LOS ANGELES - City leaders and residents in parts of the San Gabriel Valley are demanding answers after it was discovered that millions of taxpayer dollars are being spent to patrol empty state-owned homes.
CHP officers are now guarding vacant Caltrans owned homes in what would have been the 710 extension.
A FOX11 investigation found that Caltrans spent nearly $9 million for CHP details between November and April and paid more than $4 million to Intercon for 5 months of private security. In total costing taxpayers more than $13 million to guard 120 vacant homes.
Some of the homes are in the district of U.S. representative Judy Chu. She told FOX 11 that the homes should have been converted into affordable housing ages ago instead of sitting empty in the middle of a housing crisis.
"It’s important for us to reach a resolution in cooperation with the cities for selling these homes as quickly as impossible," Chu said.

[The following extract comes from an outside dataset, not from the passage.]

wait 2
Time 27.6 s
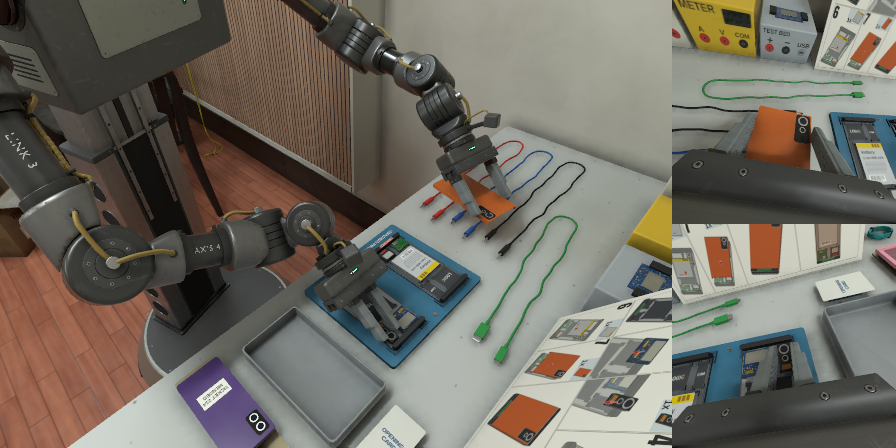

She says it’s time Caltrans stick to transportation business, and get out of the housing business.
"$13 million would have roughly been the same amount that could go to three emergency road repair projects on Route 2 in the San Gabriel Valley. So just think what that money could have gone too," Chu added.
In a statement, Caltrans blamed regulatory hurdles for stalling the sale of the homes but didn’t answer an email asking for specifics. It’s not the first time Caltrans has been slow with answers. In fact, FOX 11 first started asking for the numbers back in December. But it wasn’t until July when they heard from our lawyers that we finally got the $13 million figure.

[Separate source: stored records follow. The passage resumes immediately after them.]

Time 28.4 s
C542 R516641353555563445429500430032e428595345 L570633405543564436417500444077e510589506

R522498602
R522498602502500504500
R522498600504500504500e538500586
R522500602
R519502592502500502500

The agency brought in security around Thanksgiving after squatters, protesting homelessness and housing prices, moved families in.
Neighbors have also complained the homes had become hangouts for criminals
Victoria Perez told FOX 11 she used to live and work as a babysitter in the house we were filming.

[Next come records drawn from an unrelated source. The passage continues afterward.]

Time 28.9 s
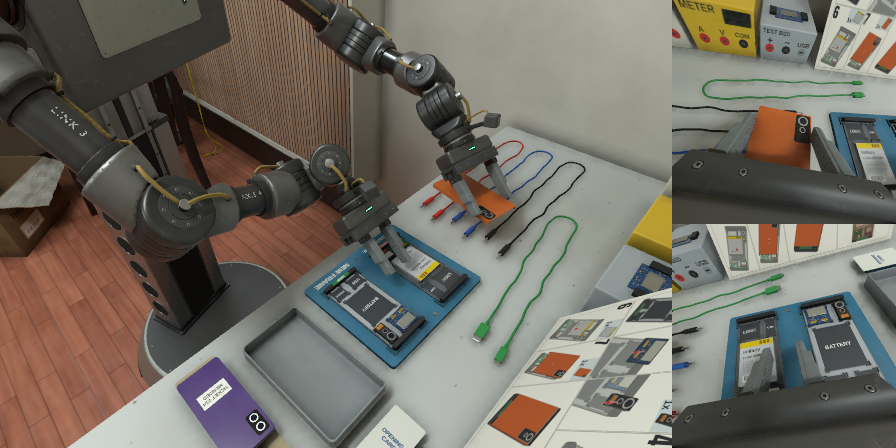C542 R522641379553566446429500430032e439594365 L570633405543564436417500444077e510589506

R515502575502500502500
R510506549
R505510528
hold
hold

"She moved on and they closed the houses and it sat empty for years. It’s ridiculous they’re good houses. I’d pay rent and move in one," Perez said.
Caltrans says many of the homes are in bad shape and not safe to enter… much less live in.
But one woman who lives next door to one of the vacant homes believes that doesn’t justify the price tag for around the clock security.
"For a fraction of the cost they could fix up these houses and get the homeless in them," said one neighbor.